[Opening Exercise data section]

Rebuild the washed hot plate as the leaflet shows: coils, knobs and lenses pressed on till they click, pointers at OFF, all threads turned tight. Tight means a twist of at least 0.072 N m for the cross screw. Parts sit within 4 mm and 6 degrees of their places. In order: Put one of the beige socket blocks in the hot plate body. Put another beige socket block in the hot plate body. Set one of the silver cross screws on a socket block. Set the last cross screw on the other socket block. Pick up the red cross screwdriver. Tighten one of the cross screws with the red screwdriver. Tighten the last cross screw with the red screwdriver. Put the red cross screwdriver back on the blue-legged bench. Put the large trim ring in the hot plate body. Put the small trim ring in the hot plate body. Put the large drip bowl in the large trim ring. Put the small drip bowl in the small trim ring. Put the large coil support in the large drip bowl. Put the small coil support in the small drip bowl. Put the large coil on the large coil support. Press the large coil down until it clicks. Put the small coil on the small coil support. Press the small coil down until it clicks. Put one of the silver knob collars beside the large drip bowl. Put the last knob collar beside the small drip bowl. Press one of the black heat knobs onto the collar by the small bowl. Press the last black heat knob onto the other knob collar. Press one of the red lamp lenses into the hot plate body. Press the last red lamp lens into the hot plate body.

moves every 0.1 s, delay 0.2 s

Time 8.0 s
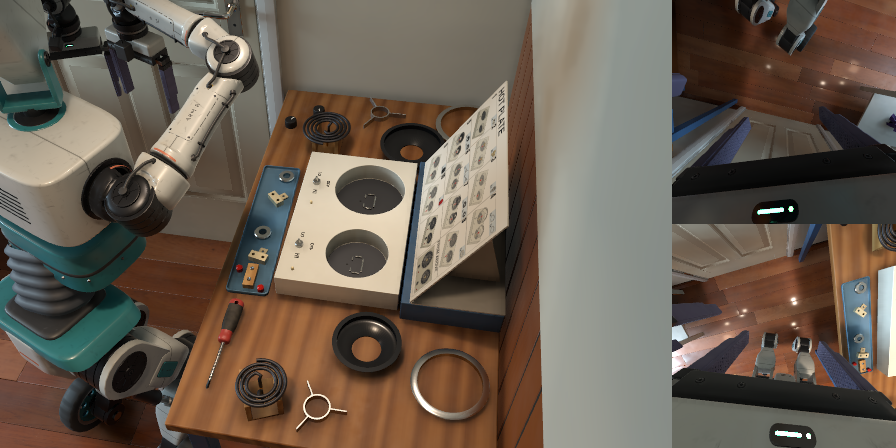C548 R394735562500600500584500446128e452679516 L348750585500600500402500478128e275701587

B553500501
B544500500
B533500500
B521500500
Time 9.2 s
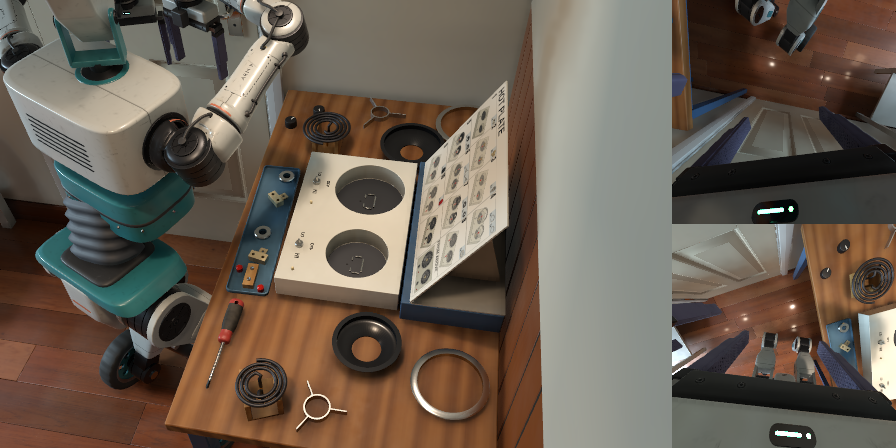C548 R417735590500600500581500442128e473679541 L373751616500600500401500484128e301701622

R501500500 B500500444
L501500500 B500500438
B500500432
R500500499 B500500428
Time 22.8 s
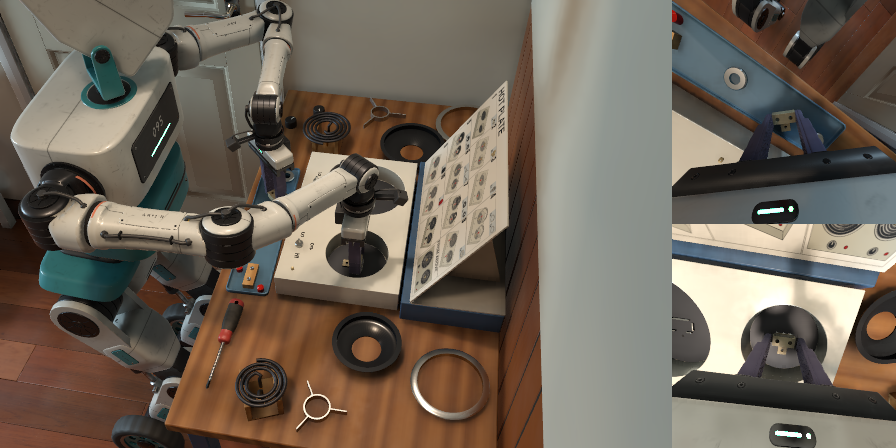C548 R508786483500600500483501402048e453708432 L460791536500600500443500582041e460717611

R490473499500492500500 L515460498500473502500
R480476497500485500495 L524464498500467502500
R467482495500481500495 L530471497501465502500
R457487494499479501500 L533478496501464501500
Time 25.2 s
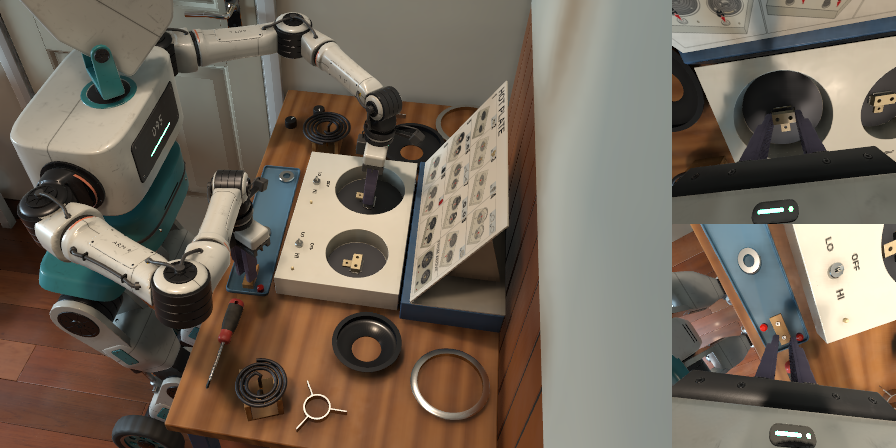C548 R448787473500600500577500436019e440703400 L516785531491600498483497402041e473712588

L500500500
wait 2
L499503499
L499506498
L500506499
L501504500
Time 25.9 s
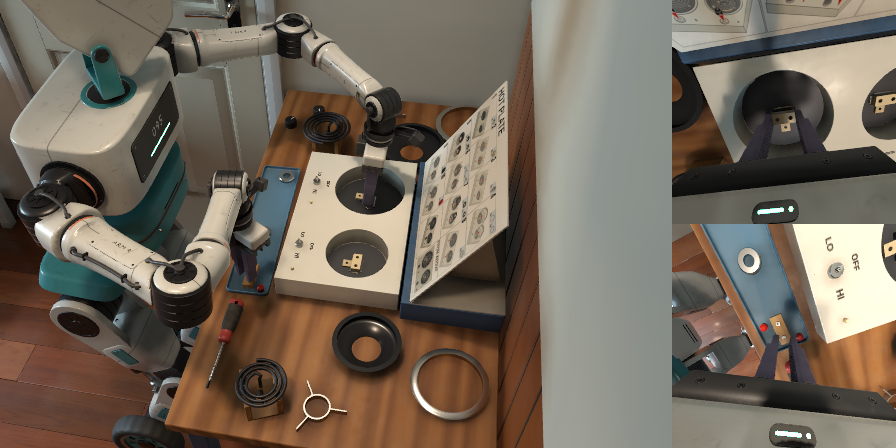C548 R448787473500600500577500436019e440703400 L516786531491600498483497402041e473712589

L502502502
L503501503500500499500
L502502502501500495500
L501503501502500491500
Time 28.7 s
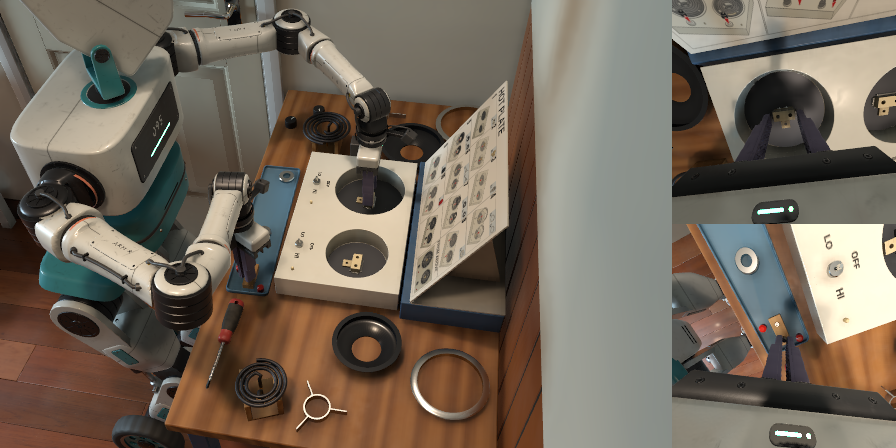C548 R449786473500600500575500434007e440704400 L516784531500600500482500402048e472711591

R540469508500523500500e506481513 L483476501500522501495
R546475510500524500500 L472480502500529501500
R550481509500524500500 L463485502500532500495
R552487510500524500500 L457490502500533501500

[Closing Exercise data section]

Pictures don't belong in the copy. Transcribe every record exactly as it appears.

Rebuild the washed hot plate as the leaflet shows: coils, knobs and lenses pressed on till they click, pointers at OFF, all threads turned tight. Tight means a twist of at least 0.072 N m for the cross screw. Parts sit within 4 mm and 6 degrees of their places. In order: Put one of the beige socket blocks in the hot plate body. Put another beige socket block in the hot plate body. Set one of the silver cross screws on a socket block. Set the last cross screw on the other socket block. Pick up the red cross screwdriver. Tighten one of the cross screws with the red screwdriver. Tighten the last cross screw with the red screwdriver. Put the red cross screwdriver back on the blue-legged bench. Put the large trim ring in the hot plate body. Put the small trim ring in the hot plate body. Put the large drip bowl in the large trim ring. Put the small drip bowl in the small trim ring. Put the large coil support in the large drip bowl. Put the small coil support in the small drip bowl. Put the large coil on the large coil support. Press the large coil down until it clicks. Put the small coil on the small coil support. Press the small coil down until it clicks. Put one of the silver knob collars beside the large drip bowl. Put the last knob collar beside the small drip bowl. Press one of the black heat knobs onto the collar by the small bowl. Press the last black heat knob onto the other knob collar. Press one of the red lamp lenses into the hot plate body. Press the last red lamp lens into the hot plate body.

moves every 0.1 s, delay 0.2 s

Time 8.0 s
C548 R394735562500600500584500446128e452679516 L348750585500600500402500478128e275701587

B553500501
B544500500
B533500500
B521500500
Time 9.2 s
C548 R417735590500600500581500442128e473679541 L373751616500600500401500484128e301701622

R501500500 B500500444
L501500500 B500500438
B500500432
R500500499 B500500428
Time 22.8 s
C548 R508786483500600500483501402048e453708432 L460791536500600500443500582041e460717611

R490473499500492500500 L515460498500473502500
R480476497500485500495 L524464498500467502500
R467482495500481500495 L530471497501465502500
R457487494499479501500 L533478496501464501500
Time 25.2 s
C548 R448787473500600500577500436019e440703400 L516785531491600498483497402041e473712588

L500500500
wait 2
L499503499
L499506498
L500506499
L501504500
Time 25.9 s
C548 R448787473500600500577500436019e440703400 L516786531491600498483497402041e473712589

L502502502
L503501503500500499500
L502502502501500495500
L501503501502500491500
Time 28.7 s
C548 R449786473500600500575500434007e440704400 L516784531500600500482500402048e472711591

R540469508500523500500e506481513 L483476501500522501495
R546475510500524500500 L472480502500529501500
R550481509500524500500 L463485502500532500495
R552487510500524500500 L457490502500533501500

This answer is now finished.